Was war/was kommt/was fehlt

Politik | aus FALTER 12/07 vom 21.03.2007

WAS WAR

Darabos beendet Eurofight Der Verteidigungsminister gab im Ö1-"Journal zu Gast" fast w.o.: Bis jetzt, erklärte dort Norbert Darabos, sei der Abfangjägerkontrakt "leider nicht aufschnürbar", die Eurofighter dürften daher demnächst in Österreich landen. Der Rote versucht nun, bei EADS eine Preisreduktion bei den Betriebskosten herauszuholen.
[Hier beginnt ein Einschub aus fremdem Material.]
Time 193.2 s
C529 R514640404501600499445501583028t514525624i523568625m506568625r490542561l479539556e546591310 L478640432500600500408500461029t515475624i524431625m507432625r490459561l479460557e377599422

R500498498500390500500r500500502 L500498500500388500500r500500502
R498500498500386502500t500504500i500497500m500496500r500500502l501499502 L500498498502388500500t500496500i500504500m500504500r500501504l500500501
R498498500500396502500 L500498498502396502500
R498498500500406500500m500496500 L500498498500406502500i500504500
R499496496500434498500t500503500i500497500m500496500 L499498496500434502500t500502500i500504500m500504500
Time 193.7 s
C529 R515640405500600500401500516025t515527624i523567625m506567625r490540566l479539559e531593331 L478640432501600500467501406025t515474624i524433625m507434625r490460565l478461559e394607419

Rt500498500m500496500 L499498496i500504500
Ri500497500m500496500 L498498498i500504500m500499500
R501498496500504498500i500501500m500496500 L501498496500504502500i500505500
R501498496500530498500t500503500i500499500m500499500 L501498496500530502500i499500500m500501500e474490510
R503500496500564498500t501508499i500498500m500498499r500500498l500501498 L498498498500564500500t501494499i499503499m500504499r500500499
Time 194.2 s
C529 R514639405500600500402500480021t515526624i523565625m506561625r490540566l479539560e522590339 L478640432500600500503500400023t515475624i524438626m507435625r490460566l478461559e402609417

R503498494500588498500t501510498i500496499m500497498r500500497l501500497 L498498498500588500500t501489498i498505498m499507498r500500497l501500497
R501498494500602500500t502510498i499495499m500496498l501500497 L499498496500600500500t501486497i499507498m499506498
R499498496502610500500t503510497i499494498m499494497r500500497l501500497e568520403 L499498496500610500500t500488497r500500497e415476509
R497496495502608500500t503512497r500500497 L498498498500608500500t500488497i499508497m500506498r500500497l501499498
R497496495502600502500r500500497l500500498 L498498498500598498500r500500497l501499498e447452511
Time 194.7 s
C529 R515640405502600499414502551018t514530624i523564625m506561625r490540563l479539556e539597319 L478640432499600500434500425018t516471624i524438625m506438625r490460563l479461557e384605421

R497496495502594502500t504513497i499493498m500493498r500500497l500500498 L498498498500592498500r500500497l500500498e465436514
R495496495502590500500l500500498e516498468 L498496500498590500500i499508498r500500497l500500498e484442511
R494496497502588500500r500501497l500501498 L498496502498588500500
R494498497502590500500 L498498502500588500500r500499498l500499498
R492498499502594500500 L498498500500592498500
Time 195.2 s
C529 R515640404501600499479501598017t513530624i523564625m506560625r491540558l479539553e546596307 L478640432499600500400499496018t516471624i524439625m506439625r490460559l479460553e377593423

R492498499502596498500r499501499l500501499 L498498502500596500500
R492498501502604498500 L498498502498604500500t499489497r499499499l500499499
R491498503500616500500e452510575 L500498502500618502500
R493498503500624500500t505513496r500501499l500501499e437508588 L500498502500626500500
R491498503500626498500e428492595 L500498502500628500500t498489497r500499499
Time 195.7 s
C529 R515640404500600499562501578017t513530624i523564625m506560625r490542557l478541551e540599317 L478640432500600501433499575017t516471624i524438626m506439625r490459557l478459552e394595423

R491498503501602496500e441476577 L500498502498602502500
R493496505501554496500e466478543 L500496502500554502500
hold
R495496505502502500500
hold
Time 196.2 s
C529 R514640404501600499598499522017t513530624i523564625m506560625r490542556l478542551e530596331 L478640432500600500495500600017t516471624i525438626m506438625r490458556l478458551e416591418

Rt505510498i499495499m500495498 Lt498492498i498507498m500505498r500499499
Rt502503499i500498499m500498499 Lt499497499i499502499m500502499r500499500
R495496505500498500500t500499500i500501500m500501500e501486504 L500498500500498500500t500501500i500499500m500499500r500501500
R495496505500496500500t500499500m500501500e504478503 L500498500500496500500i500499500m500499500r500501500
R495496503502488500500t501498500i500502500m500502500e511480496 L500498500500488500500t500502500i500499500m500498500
Im Gegensatz zu Darabos will sich der grüne Sicherheitssprecher nicht geschlagen geben: Peter Pilz beruft sich nun auf Dokumente aus dem Verteidigungsministerium, auf deren Basis es möglich sei, zwölf der 18 Kampfflieger zu stornieren, weil die Republik diese für die Luftraumüberwachung gar nicht brauche.

WAS KOMMT

Islamkonferenz in Wien Am Freitag eröffnen ÖVP-Außenministerin Ursula Plassnik und Anas Shakfeh, Präsident der muslimischen Glaubensgemeinschaft Österreichs, an der Diplomatischen Akademie eine internationale Konferenz zum Thema "Islam in Europa". Renommierte Experten wie Tariq Ramadan, Gastprofessor an der Universität Oxford, und der deutsche Soziologe Jörg Hüttermann werden das Verhältnis zwischen Muslimen und dem Westen analysieren, Frauenrechtlerinnen, darunter die Hamburger Wissenschaftlerin Necla Kelek, die Rolle der Frauen im Islam kritisch beleuchten.

WAS FEHLT

Kinderbetreuungsplätze Seit zehn Jahren diskutieren Österreichs Politiker über den Mangel an Kinderbetreuungsplätzen. Nun wälzen Frauenministerin Doris Bures (SPÖ) und Familienministerin Andrea Kdolsky (ÖVP) neue Pläne zum Ausbau der Kinderbetreuung. Die SPÖ will 50.000 Plätze schaffen, die ÖVP will zuerst noch untersuchen lassen, wo die meisten Plätze fehlen, es sollen regionale Lösungen erarbeitet werden. Das Problem daran bleibt die Finanzierung: Eigentlich sind die Länder für diesen Bereich zuständig. Doch im Budget ist der Ausbau der Betreuungseinrichtungen nicht vorgesehen, und die dafür nötigen Finanzausgleichsverhandlungen finden erst in zwei Jahren statt.